I don’t think Mallah is half as repentant as he claimed, given this:
”The Liberals have just justified to many Australian Muslims in the community tonight to leave and go to Syria and join ISIL because of Ministers like him,” Mallah said referring to [Foreign Affairs and Trade secretary Steve] Ciobo …
And he later tweeted:
I would pay to see that Minister dumped on ISIS territory in Iraq.
A bonus point to Ciobo, then.
Note: part of the Q&A audience actually clapped Mallah. From where does the ABC get such people? From where did it get Mallah, and why give him a platform?
The ABC should not pretend to be shocked that Mallah said what he did when it invited him to speak. He’s said it all before.
From Mallah just two years ago, talking of his desire to die in Syria for the Free Syrian Army.
‘’I wouldn’t mind being granted martyrdom,’’ he said…
‘’Who’s to blame for Syria being a jihadi battleground? The international community has done nothing to prevent the atrocities against the Syrian people,’’ he said, adding that he returned from Syria [in 2012] feeling ‘’very pissed off at the whole world’’.
At a loss after countless job knock-backs, Zaky Mallah, who was acquitted of terrorism charges in 2005, emailed Fairfax Media explaining his desperate situation and saying “might as well bloody join ISIS lol. They have work! And good money!”.
The line was a joke, he later said, but it wasn’t for others in his situation…
“That is why many Muslims in the Islamic community are leaving Australia and heading to Syria… and turn to fighting. What is the point of living here?”
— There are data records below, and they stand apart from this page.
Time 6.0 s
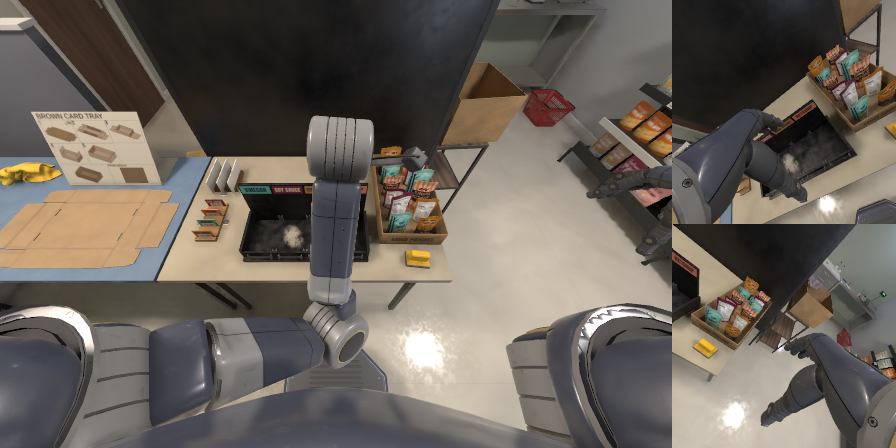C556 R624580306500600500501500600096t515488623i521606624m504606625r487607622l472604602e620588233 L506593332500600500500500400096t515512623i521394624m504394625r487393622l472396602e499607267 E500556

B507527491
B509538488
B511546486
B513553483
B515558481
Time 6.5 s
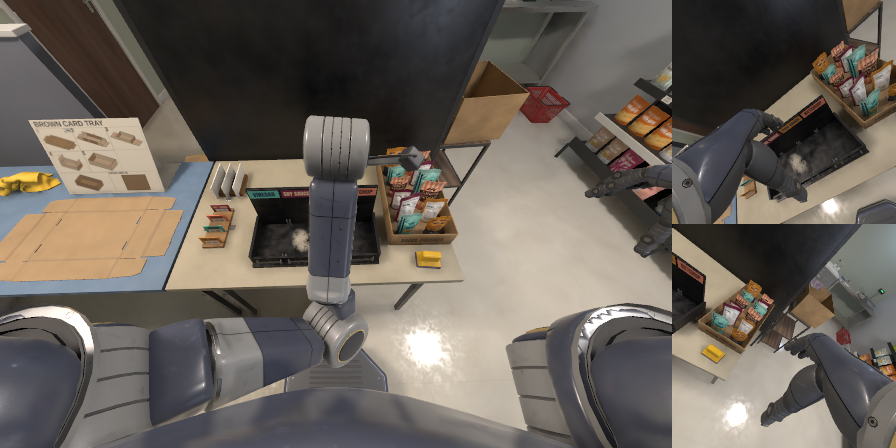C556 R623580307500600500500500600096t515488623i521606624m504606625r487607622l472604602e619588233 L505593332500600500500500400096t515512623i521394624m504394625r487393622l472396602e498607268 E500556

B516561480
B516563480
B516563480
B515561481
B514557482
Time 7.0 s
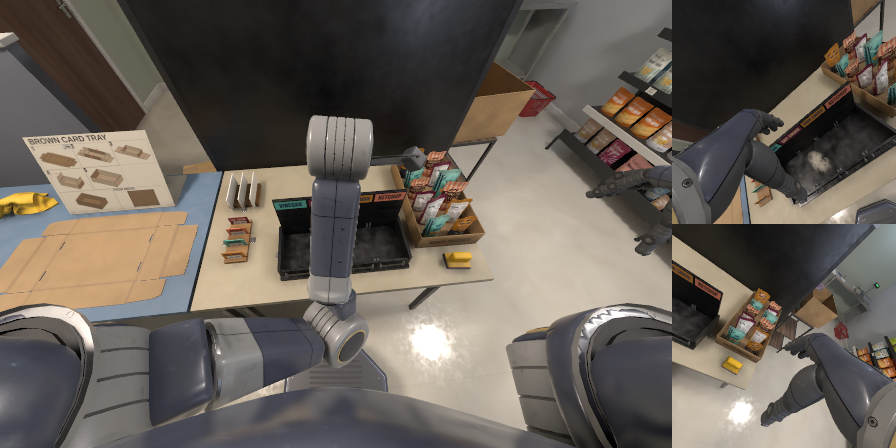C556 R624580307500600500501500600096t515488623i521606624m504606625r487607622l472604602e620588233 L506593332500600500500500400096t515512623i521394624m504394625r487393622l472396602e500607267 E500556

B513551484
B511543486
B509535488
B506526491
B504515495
“Now, I am a big believer in the Muslim caliphate [being] established, after the Ottoman empire, however I don’t believe that the caliphate of ISIS is a legitimate one.”
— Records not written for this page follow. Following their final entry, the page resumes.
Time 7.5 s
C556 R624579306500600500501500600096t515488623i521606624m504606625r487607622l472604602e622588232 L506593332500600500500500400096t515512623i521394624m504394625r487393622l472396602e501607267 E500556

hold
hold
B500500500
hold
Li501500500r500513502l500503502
Hizb ut-Tahrir, the Islamic political party, also supports the establishment of a caliphate … [and] refused to condemn the actions of Islamic State.
But Mr Mallah says the Government, by seeking to designate Hizb ut-Tahrir a terrorist group, is shooting itself in the foot.
“A lot of these youth look up to Hizb ut-Tahrir as a way to say, ‘look, we don’t have to go overseas and join ISIS, we can call for the establishment of the caliphate from Australia’. Not that we want one here, but at least we can join a party that has those same views … and call for a caliphate while living in peace in Australia.”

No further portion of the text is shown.